Such roundups as Poland's łapanka were carried out by Nazi Germany in other occupied countries as well, particularly in northern France, although not as extensively as in Poland. The French term for this practice was rafle, applied primarily to the rounding-up of French Jews. In Denmark and the Netherlands, a Nazi roundup was called razzia.

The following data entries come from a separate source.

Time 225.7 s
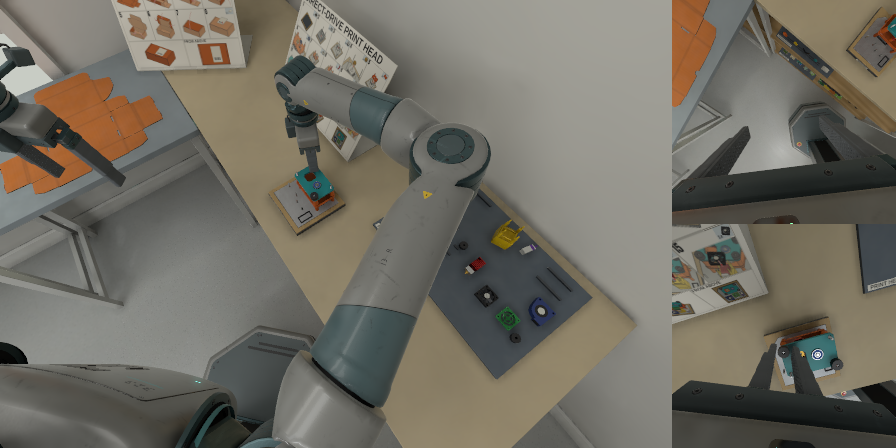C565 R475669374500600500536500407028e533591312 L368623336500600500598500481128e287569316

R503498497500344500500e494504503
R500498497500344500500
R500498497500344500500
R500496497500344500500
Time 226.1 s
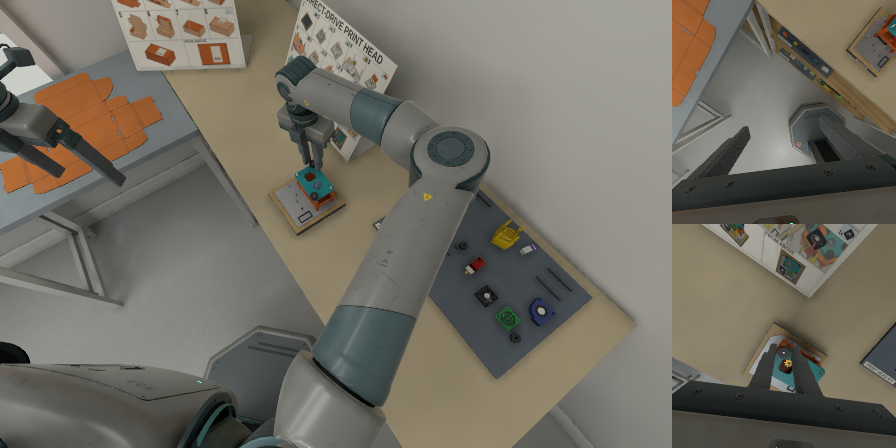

In historical terms, the razzia roundup was used in French colonial context for Muslim raids particularly to plunder and capture slaves from Western and Central Africa, also known as rezzou when practiced by the Tuareg. (See also: Barbary slave trade) The word was adopted from ġaziya of Algerian Arabic vernacular and later became a figurative name for any act of pillage, with its verb form razzier. The Soviets used similar tactics to round up middle-class Poles in the part of Poland that they occupied following the 1939 invasion of Poland. Men, women, and children were transported to labour camps in remote regions of the Soviet Union.

==Polish resistance==

Bydgoszcz roundup on 8 September 1939.

In 1940, one roundup was used by Home Army secret agent Witold Pilecki to gain entry into the Auschwitz camp set up at about that time for Polish prisoners. There, he gathered first-hand intelligence on the camp, and organised inmate resistance. Pilecki deliberately went out into the street during a Warsaw roundup on 19 September 1940, and was arrested by the Nazis along with other civilians. Auschwitz was the main destination for the Poles from beyond the Warsaw Ghetto. There he organised Związek Organizacji Wojskowej (ZOW, the Military Organization Association), and in November 1940 sent its first report about the camp and the genocide being committed there to Home Army headquarters in Warsaw.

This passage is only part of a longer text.